VPS, MACS discuss how financing trends will affect their growth
Earlier this month, 99 Cents Only Stores Inc. was acquired by affiliates of two private–equity companies for approximately $1.6 billion. While not a convenience–store chain, the 99 Cents Only sale is the latest deal in which a retail chain was bought out by private–equity interests.
The trend has permeated the c–store industry at several levels, but perhaps most notably in the cases of Mid–Atlantic Convenience Stores LLC (MACS) and VPS Convenience Store Group.
In exclusive interviews with CSP Daily News, executives from both chains explained the growing interest from private–equity companies and their respective chains’ goals for the near future.
“Private equity has a lot of options; there’s a lot of money sitting on the sidelines,” said Don Bassell, CFO of MACS, Richmond, Va. “This is a very fragmented industry. I think private equity just recognizes that there’s a lot of value to be had, and the value is to invest and grow, to develop the leverageable infrastructure so you can keep on building, as you grow your retail chain and also build your wholesale side.”
Initially formed in mid–2010, Mid–Atlantic Convenience Stores was created by the consumer–focused private–equity firm Catterton Partners to acquire convenience stores in the highly fragmented convenience store industry. In June 2010, MACS acquired a majority interest in Uppy’s Convenience Stores Inc., and 170 convenience stores/fuel stations from ExxonMobil.
Today, MACS is comprised of approximately 300 company–owned and dealer–operated retail locations throughout Maryland and Virginia, along with a wholesale fuel distribution network.
“We’re building our infrastructure,” says Bassell. “We’ve pulled a lot of people in from the industry. We’re actively out there in the market looking for deals. “We’re looking to almost double our size in the next three years. So we’re very aggressively going after that.”

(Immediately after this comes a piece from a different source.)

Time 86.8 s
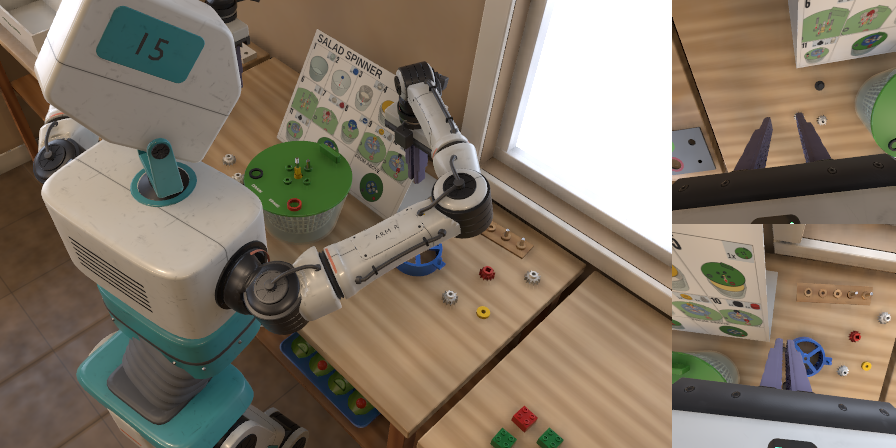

Similarly, VPS Convenience Store Group is the result of a private–equity company entering a new channel of retail. Sun Capital Partners, a private–equity firm based in Boca Raton, Fla., with a history in restaurant and big–box retail investment, bought the Village Pantry c–store chain as part of its purchase of Indianapolis–based March Supermarkets in late 2006. In May 2007, Village Pantry was spun off from Marsh.

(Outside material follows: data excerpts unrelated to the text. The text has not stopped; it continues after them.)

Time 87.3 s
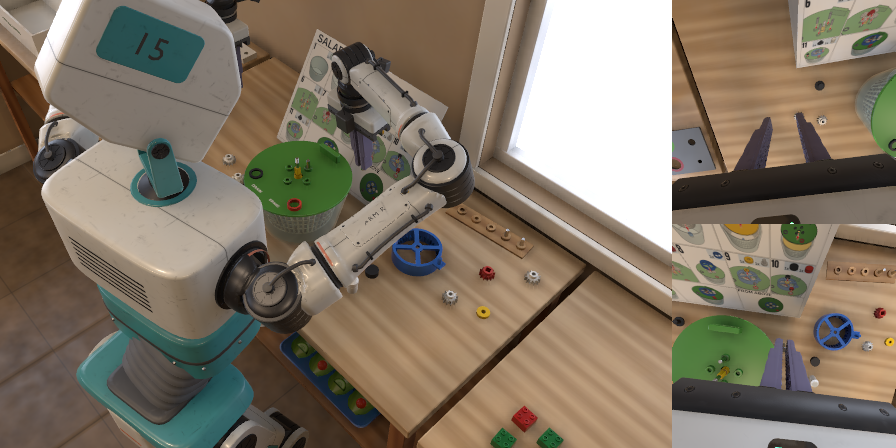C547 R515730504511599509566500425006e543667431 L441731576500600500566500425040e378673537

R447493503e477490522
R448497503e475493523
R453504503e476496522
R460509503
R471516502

Soon after, Sun picked up 33 Next Door Store locations from Imperial Co., Mt. Pleasant, Mich., and nine AmeriStop Markets from Petro Acquisitions Inc., West Chester, Ohio. In early 2008, Sun purchased the Worsley Group and its 122 stores based in Wilmington, N.C., and Li’l Cricket Food Stores, an 88–store chain based in Spartanburg, S.C.
Today, VPS Convenience Store Group operates 419 stores throughout the Southeast and Midwest.
“There are a lot more equity partners in the business. So that bodes well for our industry,” Jeff Turpin, chairman & CEO of VPS, told CSP Daily News. “The capital markets are better. The banks tend to be lending now and asking for lower loan–to–value percentages.”
For VPS, that means keeping an eye on sale–leaseback opportunities.
“A lower rate for us lowers our break–even rate at the store,” he said. “More sale–leaseback partners gives a little bit of a competitive advantage so you’re not having to go to one partner; maybe [you can] get a little better price from someone else. And also, I think some of them are not just focusing on the real–estate aspect of it, maybe they’ll lend a little bit more on the leased properties, where they don’t actual have the title for the property.”
Bassell agreed. “It’s easier to get debt; it’s easier to do acquisitions; it’s easier to increase your leverage,” he said. “Not only from the debt market, but also from the REITS; they’re also coming down to much more favorable rates, and the inflation fears are gone. So people are able to do deals and be more active in the market.”
In the 99 Cents Only Stores deal, the buyers are Los Angeles–based Ares Management LLC, a global alternative–asset manager and SEC–registered investment adviser with approximately $43 billion of committed capital under management, and the Canada Pension Plan Investment Board, a professional investment management organization that invests the funds not needed by the Canada Pension Plan to pay current benefits.